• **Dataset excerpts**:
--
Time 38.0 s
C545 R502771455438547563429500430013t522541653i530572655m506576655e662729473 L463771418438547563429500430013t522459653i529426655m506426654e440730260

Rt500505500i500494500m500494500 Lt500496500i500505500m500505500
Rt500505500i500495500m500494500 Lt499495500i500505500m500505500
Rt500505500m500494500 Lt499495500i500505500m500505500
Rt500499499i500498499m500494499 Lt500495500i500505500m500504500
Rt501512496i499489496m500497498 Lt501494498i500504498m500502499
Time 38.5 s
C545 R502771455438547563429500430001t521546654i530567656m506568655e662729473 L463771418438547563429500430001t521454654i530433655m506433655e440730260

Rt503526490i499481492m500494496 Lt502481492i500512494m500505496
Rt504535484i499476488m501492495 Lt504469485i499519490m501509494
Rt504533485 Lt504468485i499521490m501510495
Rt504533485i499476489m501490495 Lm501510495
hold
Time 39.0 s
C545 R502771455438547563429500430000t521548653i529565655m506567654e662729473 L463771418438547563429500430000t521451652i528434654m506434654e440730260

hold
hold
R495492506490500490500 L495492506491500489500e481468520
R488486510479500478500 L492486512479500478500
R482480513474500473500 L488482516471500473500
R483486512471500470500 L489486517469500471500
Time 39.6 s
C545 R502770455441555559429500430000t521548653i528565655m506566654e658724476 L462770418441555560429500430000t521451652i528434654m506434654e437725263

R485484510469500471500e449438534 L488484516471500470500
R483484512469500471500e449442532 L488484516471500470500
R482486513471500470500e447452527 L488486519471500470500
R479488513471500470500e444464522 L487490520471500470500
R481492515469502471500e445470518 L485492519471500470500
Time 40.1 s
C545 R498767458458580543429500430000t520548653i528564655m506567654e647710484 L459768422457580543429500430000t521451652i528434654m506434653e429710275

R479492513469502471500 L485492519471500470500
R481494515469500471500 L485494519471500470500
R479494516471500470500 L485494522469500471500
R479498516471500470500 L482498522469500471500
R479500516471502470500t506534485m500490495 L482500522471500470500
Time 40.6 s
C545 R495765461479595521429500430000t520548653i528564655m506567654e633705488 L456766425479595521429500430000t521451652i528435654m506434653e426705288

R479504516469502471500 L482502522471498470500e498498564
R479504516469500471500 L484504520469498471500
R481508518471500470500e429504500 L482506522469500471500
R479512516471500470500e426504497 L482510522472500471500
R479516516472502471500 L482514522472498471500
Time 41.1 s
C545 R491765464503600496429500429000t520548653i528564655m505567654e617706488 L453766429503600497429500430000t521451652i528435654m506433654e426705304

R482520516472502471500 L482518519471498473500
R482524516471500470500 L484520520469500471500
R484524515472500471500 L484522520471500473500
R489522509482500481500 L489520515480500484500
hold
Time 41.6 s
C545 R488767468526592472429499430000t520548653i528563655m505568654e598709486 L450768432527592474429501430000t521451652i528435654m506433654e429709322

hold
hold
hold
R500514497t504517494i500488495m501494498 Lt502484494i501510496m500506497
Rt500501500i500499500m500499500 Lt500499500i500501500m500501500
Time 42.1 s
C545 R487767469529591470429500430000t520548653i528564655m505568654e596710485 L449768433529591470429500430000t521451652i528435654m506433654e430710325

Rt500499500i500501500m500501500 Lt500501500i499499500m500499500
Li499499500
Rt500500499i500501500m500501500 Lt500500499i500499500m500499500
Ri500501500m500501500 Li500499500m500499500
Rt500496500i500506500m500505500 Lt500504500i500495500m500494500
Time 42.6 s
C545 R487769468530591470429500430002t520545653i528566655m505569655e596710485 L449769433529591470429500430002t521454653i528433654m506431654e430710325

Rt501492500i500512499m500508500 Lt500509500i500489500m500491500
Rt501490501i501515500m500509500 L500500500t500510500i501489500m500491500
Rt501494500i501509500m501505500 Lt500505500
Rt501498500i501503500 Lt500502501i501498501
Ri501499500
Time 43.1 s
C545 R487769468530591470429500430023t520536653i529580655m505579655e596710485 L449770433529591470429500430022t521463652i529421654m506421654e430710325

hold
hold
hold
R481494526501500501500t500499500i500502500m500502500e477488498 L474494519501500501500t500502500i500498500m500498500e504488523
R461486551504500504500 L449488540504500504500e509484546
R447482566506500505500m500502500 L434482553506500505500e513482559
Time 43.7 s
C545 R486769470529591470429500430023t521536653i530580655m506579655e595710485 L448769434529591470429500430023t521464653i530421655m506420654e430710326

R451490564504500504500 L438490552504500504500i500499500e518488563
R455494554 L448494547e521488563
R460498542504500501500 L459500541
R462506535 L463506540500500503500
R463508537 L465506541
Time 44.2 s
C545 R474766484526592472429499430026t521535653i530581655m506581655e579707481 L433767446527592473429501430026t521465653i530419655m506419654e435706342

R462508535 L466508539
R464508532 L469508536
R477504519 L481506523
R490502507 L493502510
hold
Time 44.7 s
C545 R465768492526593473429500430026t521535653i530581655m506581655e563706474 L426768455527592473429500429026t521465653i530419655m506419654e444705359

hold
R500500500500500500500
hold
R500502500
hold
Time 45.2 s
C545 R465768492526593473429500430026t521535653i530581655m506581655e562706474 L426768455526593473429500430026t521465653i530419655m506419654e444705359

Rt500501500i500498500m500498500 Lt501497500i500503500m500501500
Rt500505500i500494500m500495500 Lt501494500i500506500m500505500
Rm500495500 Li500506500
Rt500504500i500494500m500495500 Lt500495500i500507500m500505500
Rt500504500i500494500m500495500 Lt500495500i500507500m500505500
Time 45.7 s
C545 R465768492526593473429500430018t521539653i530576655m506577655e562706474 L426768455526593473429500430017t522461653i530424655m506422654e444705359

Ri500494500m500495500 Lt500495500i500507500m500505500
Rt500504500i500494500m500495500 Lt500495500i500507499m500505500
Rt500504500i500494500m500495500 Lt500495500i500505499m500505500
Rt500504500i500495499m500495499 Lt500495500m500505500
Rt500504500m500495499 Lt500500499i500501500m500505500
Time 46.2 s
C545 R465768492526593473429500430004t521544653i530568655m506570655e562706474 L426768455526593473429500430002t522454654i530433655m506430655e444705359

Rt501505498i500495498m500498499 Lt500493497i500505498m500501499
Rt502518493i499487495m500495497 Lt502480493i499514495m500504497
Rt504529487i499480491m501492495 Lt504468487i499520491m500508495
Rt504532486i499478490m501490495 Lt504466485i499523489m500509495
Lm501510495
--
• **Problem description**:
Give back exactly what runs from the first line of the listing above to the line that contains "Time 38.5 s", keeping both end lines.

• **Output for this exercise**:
Time 38.0 s
C545 R502771455438547563429500430013t522541653i530572655m506576655e662729473 L463771418438547563429500430013t522459653i529426655m506426654e440730260

Rt500505500i500494500m500494500 Lt500496500i500505500m500505500
Rt500505500i500495500m500494500 Lt499495500i500505500m500505500
Rt500505500m500494500 Lt499495500i500505500m500505500
Rt500499499i500498499m500494499 Lt500495500i500505500m500504500
Rt501512496i499489496m500497498 Lt501494498i500504498m500502499
Time 38.5 s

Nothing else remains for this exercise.